Tuesday, 29 April 2008

Boot Camp vs Parallels vs VMWare Fusion

Update: (2009/06/01) This post is quite old now, and both companies have released new versions. As a very brief summary, I'm actually finding the performance pretty similar these days (they've both obviously put a lot of work into the areas they lagged behind the other) so I'd say it's now much more an issue of cost, eye candy and utility features (rather than performance) to decide on one or the other. Personally, I'm using Parallels v4... for now (;

I did some benchmarks a while back (August 2007) that I had always intended to post online somewhere, and since I've finally gone and made this blog I'm posting them, albeit a little late.

Now firstly, there have been updates to Parallels and Fusion since August '07, so these benchmarks are out of date, but I don't think that makes them totally worthless. Having updated Parallels and Fusion in April this year, and tested both with Visual Studio 2005, my (subjective) feeling is that the performance (at least for compiling a C++ project in Visual Studio in Windows) has changed very little since August last year. Still, I'm supplying these benchmarks with a few grains of salt...
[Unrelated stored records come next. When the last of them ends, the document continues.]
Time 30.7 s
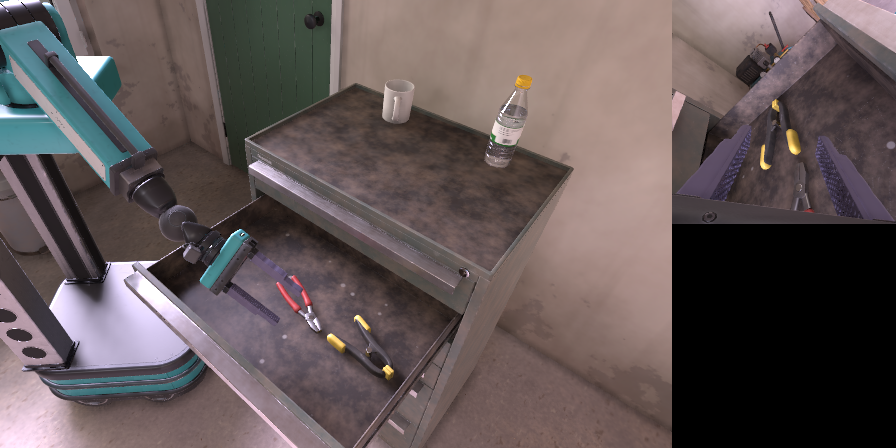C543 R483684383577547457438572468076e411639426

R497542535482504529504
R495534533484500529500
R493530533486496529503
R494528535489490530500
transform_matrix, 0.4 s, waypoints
I ran these benchmarks using SiSoft Sandra, which I've always liked for benchmarking (you get each measure individually, and it doesn't try to combine them all into a single weighted average that has no real-world measurable value - but then again, as an Engineer and Physicist I may be a little biased against calculations that fail on dimensional analysis... sorry, I digress...).

My platform is a MacBook Pro 15", 2.2 GHz Core 2 Duo (4MB), 800 MHz Bus, 2 GiB 667 MHz RAM (2x1 GiB DIMMs), GeForce 8600M GT 128MB 16xPCIe (and so on, as per the stock MacBook Pro from August '07 with the 160 GB HDD upgrade).

The benchmarks were run in SiSoft Sandra as mentioned above, in a Windows XP machine on my MacBook Pro. It was actually the same Windows XP install for all three setups - I installed Windows in Boot Camp and was able to run the system either by launching one of the Virtual Machines (Parallels Desktop or VMWare Fusion) or by booting in via Boot Camp. The upside of this was consistency (and for me, ease of switching between VMs/Boot Camp for my actual work), the downside is that any hardware detection that takes place only at install time may cause a lower than optimal performance on one of the VMs (I mention this only because I recall something about needing to re-install Windows XP if you upgrade to a multi-core processor or one that supports certain new CPU instruction sets if you want to make use of the extra cores/instructions, so it might be relevant... I'm not sure). This would also therefore affect the disk performance for the VMs, since they're directly accessing the disk rather than a virtual disk.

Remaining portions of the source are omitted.